また、割増賃金の計算には、次のような「端数処理」が認められています。

・1時間あたりの賃金額及び割増賃金額に1円未満の端数が生じた場合、50銭未満の端数を切り捨て、50銭以上1円未満の端数を1円に切り上げる。

・1ヶ月間における割増賃金の総額に1円未満の端数が生じた場合、上記と同様に処理する。

つまり、時間外労働の計算の際は、月々の基本給から1時間あたりの賃金を算出し1.25を乗じて算出します。このときに計算する「1時間あたりの賃金額」「1時間あたりの割増賃金額」の両方に、「1,725.50円」のように「端数」が出た場合は、50銭未満切り捨て・以上を切り上げのルールに従い、「1,726円」としていいということになります。

給与計算には他にも「端数」に関するさまざまな決まりごとがありますので、経理に携わる人は、ひとつひとつ確認して進めるようにしましょう。

インボイス制度の導入で消費税の「端数処理」は変わる?

2023年10月1日にはインボイス制度が始まります。この制度の導入のために企業ではさまざまな準備が行われていると思いますが、「端数処理」についての知識のアップデートも必要です。

先ほども述べたようにこれまでは、請求する際の消費税の「端数処理」は、「切り捨て」「切り上げ」「四捨五入」のいずれかを各事業者が選べばいいということになっていました。しかし、制度の導入で「1請求書あたり」、そして「税率ごとに1回ずつ」の「端数処理」を行うことになります。

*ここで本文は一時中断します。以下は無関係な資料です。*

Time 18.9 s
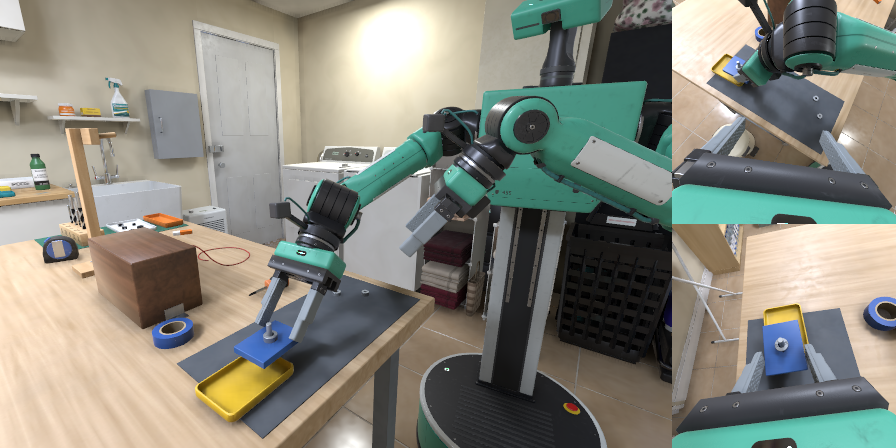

これまでのように「購入した商品ごと」に消費税の「端数処理」を行うことはできず、「ひとつの請求書の中で1回」が原則となります。エクセルやその他のシステムを利用して「端数処理」を行なっている場合には、インボイス制度に合わせた仕様変更が急がれますね。

最後に

いかがですか? 細かな計算なので、少しややこしかったかもしれません。経理等に携わる人以外は細かなことは覚えておかなくてもいいと思いますが、ざっくりした流れだけでも知っておくと役に立つかもしれません。